On 10/2/18 10:37 AM, Martin Sebor wrote:
> [1/4] - Introduce struct strlen_data_t into gimple-fold
>
> This patch introduces a new data structure to reduce the number
> of arguments and overloads of the get_range_strlen API. One of
> the goals of this change is to make the API safer to use for
> optimization (which looks for "permissive" results to account
> even for some undefined uses) vs warnings (which relies on
> conservative results to avoid false positives). The patch also
> adds provides explicit arguments to get_range_strlen and adds
> descriptive comments to make the affected code easier to follow.
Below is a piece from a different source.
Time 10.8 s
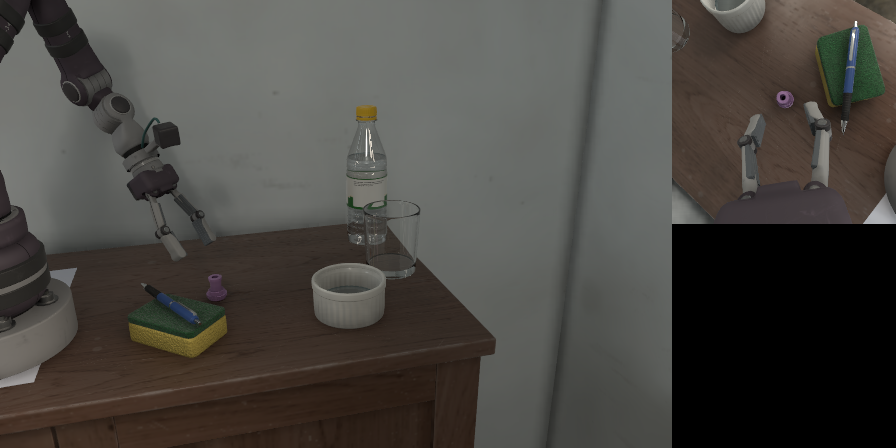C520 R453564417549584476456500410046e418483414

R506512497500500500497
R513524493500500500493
> Beyond making use of the new data structure the patch makes no
> observable changes.
>
> The changes to gcc/testsuite/gcc.dg/strlenopt-51.c fix a few
> typos with no functional effect and tweak the helper macro
> used by the test to make debugging slightly easier.
>
> gcc-99999-1.diff
>
> [1/4] - Introduce struct strlen_data_t into gimple-fold.
>
> gcc/ChangeLog:
>
> * builtins.c (check_access): Document argumens to a function call.
> (check_strncat_sizes): Same.
> (expand_builtin_strncat): Same.
> * calls.c (maybe_warn_nonstring_arg): Same.
> * gimple-fold.h (struct strlen_data_t): New type.
> (get_range_strlen): New overload.
> * gimple-fold.c (struct strlen_data_t): New type.
> (get_range_strlen): Change declaration to take strlen_data_t*
> argument instead of length, flexp, eltsize, and nonstr.
> Adjust to use strlen_data_t members instead of other arguments.
> Also set strlen_data_t::maxsize to the same value as maxlen.
> (extern get_range_strlen): Define new overload.
> (get_maxval_strlen): Adjust to use strlen_data_t.
> * gimple-ssa-sprintf.c (get_string_length): Same.
>
> gcc/testsuite/ChangeLog:
> gcc.dg/strlenopt-51.c: Add counter to macros and fix typos.
>
> diff --git a/gcc/calls.c b/gcc/calls.c
> index e9660b6..11f00ad 100644
> --- a/gcc/calls.c
> +++ b/gcc/calls.c
> @@ -1582,7 +1585,8 @@ maybe_warn_nonstring_arg (tree fndecl, tree exp)
> {
> tree arg = CALL_EXPR_ARG (exp, argno);
> g if (!get_attr_nonstring_decl (arg))
> - get_range_strlen (arg, lenrng);
> + get_range_strlen (arg, lenrng, /* eltsize = */ 1,
> + /* strict = */ false);
> }
> }
> /* Fall through. */
As Bernd noted, something clearly went wrong here with the patch the "g"
at the beginning of the line. Hand-edited patch perhaps? Regardless I
assume you'll fix this.
> diff --git a/gcc/gimple-fold.c b/gcc/gimple-fold.c
> index 1e84722..8f71e9c 100644
> --- a/gcc/gimple-fold.c
> +++ b/gcc/gimple-fold.c
> @@ -1262,11 +1262,13 @@ gimple_fold_builtin_memset (gimple_stmt_iterator
> *gsi, tree c, tree len)
> }
>
>
> -/* Obtain the minimum and maximum string length or minimum and maximum
> - value of ARG in LENGTH[0] and LENGTH[1], respectively.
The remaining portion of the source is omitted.